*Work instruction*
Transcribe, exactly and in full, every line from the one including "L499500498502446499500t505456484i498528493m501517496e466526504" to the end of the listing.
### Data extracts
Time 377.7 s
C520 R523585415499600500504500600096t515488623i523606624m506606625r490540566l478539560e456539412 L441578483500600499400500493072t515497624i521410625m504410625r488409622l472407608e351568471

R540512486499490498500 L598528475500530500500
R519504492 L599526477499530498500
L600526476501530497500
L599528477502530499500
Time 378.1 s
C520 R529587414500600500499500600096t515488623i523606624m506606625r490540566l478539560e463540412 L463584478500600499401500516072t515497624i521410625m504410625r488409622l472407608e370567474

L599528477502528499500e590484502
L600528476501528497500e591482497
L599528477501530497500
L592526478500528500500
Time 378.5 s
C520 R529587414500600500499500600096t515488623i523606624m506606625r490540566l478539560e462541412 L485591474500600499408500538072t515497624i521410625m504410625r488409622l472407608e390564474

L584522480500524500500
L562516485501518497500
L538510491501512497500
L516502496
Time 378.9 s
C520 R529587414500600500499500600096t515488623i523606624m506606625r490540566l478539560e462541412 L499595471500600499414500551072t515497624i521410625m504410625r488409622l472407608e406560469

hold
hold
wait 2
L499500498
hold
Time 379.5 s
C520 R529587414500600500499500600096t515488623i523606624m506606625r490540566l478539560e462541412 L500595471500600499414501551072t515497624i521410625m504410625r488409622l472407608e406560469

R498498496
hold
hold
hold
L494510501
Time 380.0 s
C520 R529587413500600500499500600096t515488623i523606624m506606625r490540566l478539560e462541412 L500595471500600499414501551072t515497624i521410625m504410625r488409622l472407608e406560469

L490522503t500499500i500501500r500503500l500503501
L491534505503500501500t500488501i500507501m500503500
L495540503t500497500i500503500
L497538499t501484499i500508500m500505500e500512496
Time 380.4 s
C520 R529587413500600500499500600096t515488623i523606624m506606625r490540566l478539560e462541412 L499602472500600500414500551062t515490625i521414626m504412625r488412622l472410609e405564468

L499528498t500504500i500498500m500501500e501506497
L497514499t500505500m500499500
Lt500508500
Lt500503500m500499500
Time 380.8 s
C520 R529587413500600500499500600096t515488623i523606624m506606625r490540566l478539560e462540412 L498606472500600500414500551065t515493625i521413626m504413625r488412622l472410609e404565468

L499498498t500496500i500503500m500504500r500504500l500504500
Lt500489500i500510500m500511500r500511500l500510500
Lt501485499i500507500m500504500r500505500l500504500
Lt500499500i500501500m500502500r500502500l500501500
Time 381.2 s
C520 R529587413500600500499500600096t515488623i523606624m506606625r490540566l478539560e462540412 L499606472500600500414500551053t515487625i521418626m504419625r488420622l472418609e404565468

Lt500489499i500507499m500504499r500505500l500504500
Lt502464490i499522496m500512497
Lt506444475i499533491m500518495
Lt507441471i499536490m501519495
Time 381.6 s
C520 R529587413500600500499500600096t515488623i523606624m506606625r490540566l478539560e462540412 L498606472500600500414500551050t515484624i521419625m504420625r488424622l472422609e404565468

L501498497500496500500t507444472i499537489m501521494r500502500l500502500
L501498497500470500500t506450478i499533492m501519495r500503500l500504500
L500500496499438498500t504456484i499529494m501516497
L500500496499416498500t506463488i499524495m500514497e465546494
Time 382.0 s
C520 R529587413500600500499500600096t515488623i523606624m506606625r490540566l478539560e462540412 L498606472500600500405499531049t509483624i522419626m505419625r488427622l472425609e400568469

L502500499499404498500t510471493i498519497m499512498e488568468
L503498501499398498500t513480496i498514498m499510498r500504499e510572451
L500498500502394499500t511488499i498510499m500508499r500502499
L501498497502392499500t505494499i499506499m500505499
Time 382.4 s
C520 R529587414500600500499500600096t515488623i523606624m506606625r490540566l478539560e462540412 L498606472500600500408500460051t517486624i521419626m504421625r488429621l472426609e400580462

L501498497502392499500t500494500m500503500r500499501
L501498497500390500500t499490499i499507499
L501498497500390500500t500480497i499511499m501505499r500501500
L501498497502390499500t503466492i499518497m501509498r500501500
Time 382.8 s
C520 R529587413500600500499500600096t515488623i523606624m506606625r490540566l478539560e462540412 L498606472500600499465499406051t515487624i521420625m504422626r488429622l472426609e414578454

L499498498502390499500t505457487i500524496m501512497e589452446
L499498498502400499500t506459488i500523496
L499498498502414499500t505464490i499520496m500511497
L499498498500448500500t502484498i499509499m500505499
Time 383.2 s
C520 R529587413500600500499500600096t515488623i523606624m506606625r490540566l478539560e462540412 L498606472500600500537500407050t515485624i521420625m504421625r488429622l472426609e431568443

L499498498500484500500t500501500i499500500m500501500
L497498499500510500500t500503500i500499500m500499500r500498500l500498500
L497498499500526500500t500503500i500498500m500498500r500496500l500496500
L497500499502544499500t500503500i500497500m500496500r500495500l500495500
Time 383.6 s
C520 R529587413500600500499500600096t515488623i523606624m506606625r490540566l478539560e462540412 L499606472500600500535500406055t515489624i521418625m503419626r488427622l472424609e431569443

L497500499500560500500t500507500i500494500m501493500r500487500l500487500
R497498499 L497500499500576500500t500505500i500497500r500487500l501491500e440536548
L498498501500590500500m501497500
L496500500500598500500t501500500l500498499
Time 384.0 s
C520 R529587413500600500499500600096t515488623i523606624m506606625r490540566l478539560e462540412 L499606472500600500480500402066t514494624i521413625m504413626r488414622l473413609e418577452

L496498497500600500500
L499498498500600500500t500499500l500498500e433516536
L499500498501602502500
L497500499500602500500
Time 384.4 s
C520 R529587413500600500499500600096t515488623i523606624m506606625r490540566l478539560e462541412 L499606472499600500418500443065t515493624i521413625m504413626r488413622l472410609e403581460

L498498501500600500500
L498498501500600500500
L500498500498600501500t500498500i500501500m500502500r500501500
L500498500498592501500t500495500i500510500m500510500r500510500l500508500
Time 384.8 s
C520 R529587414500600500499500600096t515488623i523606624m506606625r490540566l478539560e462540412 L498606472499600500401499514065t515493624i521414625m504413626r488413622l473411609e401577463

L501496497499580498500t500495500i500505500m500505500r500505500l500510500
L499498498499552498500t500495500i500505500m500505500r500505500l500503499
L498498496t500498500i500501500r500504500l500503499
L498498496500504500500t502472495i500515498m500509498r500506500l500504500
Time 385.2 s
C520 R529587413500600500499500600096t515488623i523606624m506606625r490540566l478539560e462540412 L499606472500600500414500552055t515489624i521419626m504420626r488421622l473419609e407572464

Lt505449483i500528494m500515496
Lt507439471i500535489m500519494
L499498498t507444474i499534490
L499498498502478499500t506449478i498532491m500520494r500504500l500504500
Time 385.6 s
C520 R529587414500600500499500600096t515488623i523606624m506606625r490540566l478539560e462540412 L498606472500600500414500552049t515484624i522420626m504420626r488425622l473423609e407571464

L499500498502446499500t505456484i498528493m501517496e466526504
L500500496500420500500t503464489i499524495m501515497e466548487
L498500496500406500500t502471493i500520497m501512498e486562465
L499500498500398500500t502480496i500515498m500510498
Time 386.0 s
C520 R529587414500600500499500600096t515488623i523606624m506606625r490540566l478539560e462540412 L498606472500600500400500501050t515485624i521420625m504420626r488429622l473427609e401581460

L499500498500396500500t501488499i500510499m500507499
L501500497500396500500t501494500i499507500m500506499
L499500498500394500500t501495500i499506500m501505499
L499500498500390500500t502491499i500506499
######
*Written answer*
L499500498502446499500t505456484i498528493m501517496e466526504
L500500496500420500500t503464489i499524495m501515497e466548487
L498500496500406500500t502471493i500520497m501512498e486562465
L499500498500398500500t502480496i500515498m500510498
Time 386.0 s
C520 R529587414500600500499500600096t515488623i523606624m506606625r490540566l478539560e462540412 L498606472500600500400500501050t515485624i521420625m504420626r488429622l473427609e401581460

L499500498500396500500t501488499i500510499m500507499
L501500497500396500500t501494500i499507500m500506499
L499500498500394500500t501495500i499506500m501505499
L499500498500390500500t502491499i500506499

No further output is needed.